Todos los fines de semana, a veces sábados a veces domingos, teníamos una hora de visita de niños.
Mucho se ha hablado de estas visitas, de los sentimientos fuertes y encontrados que provocaban en las madres y sus hijos esos encuentros cortos e intensos, donde se trataba de condensar todo lo que no se podía hacer en el tiempo de la vida libre.
¿Cómo hacer en una hora para dar y recibir tanto cariño, para compartir tantas tristezas y alegrías?
¿Cómo lo fuimos aceptando y viviendo lo mejor posible?
No se, pero encontramos caminos, ideas, sentimientos, preguntas y explicaciones, caricias y abrazos y muchos besos.
Mi temor de perder el cariño de mis hijos era permanente.

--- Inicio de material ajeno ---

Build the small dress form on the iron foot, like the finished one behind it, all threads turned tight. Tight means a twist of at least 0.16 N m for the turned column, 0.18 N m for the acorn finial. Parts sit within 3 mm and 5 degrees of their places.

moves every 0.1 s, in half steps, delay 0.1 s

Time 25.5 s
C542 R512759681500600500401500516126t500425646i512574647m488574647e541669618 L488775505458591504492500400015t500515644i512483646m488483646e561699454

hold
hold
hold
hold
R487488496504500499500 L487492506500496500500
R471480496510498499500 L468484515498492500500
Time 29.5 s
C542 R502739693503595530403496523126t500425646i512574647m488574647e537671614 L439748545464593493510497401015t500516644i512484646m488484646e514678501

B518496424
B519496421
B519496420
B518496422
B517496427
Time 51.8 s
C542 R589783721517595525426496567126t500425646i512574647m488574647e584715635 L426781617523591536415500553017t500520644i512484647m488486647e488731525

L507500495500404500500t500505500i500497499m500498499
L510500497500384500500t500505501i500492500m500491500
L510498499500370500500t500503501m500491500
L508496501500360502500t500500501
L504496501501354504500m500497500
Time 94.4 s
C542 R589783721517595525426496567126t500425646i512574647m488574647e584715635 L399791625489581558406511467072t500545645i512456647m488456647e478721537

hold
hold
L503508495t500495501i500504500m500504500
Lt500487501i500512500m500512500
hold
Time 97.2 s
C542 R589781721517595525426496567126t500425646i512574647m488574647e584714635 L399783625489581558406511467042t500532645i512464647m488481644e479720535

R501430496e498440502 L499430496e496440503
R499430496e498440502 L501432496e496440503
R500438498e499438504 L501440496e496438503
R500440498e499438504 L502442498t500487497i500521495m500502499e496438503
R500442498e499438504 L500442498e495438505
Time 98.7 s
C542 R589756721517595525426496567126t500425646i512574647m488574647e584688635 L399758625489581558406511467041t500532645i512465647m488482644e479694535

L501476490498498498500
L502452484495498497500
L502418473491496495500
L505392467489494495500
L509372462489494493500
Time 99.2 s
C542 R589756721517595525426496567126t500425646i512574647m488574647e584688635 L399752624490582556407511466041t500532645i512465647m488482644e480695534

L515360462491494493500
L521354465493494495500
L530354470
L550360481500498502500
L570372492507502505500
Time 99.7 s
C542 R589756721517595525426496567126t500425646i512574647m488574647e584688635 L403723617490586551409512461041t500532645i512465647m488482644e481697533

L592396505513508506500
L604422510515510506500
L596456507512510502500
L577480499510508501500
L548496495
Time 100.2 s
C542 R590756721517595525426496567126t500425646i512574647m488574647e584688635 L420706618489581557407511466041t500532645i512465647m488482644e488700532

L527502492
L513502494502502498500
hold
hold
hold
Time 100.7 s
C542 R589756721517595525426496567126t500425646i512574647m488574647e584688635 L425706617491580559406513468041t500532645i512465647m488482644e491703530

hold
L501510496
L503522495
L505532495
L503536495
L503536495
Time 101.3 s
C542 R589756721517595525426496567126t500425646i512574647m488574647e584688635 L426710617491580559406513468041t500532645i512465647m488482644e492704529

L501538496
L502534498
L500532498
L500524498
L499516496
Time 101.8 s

Pensaba que a esas visitas iban, tal vez, obligados y después me repudiarían por haber puesto en peligro su felicidad y plenitud de la infancia sin consultarlos.
No fue así, por suerte, ellos sintieron el cariño a pesar de la distancia que nos separaba y el tiempo no compartido.
Recuerdo que en las visitas mi hijo estaba siempre sonriente y parecía feliz y divertido, a mi hija en cambio, la recuerdo tristona y muy aferrada al abrazo, a pegarse a mí.
Al principio en el cuartel, mi hijo presenciaba el espectáculo militar muy excitado: ¡mamá, tocaron la trompeta! ¡ había un camión lleno de soldados! ¡ los soldados estaban marchando y tocando música!
Mi hija sólo quería estar en mi falda, tocarme, abrazarme.
En el penal, me llamaba la atención que mi hija, chiquitita, con sólo tres o cuatro años, llegaba y se sacaba los zapatos y las medias. Aunque estábamos en un lugar abierto generalmente, salvo cuando llovía.
Ahora me sorprende ver a mi nieta haciendo lo mismo apenas llega a su casa. Tal vez mi niña se sentía de algún modo llegando a su casa al estar junto a mí.
Les llevábamos juguetes y algunos alimentos para merendar, pan con dulce, manzanas.
Nos revisaban a nosotras y a ellos a fondo, a veces en formas muy humillantes. Pero pasábamos con paciencia la revisación, debíamos vernos.
Como eran conjuntas con las visitas de varios niños con sus madres, podíamos organizar juegos y lograr que ellos se divirtieran, se hacían amiguitos, se veían con algunos en otros días, y lograban sentirse mejor, ya que no eran los únicos que tenían a su madre presa.
Muchos años después supe que sí tenían vergüenza ante sus compañeros de escuela que no conocían las causas políticas: si una madre estaba presa, seguramente era una delincuente.
Debió ser muy duro para los niños no tener a sus madres en las fiestas de la escuela, a la salida de la clase, paseando los fines de semana, en los cumpleaños.
Cuando caí, ellos tenían 4 y 2 años y medio. Cuando salí tenían 8 y medio y siete años. Eran muy chiquitos.
1 comentario:
Querida... cómo emociona tu historia!!! Hoy tus hijos deben amarte mucho y seguro están orgullosos de que fueras parte activa de la resistencia! El hecho de que fueras castigada por tus ideas y por creer que un mundo mejor es posible...un mundo mejor para ellos, los debe haber fortalecido cuando tuvieron edad suficiente para entenderlo. Cuánto amor en tus palabras!
Algunos hijos... todavía se preguntan cómo muchos se mantuvieron al margen del dolor que el país vivía... algunos se lo preguntan a sus padres.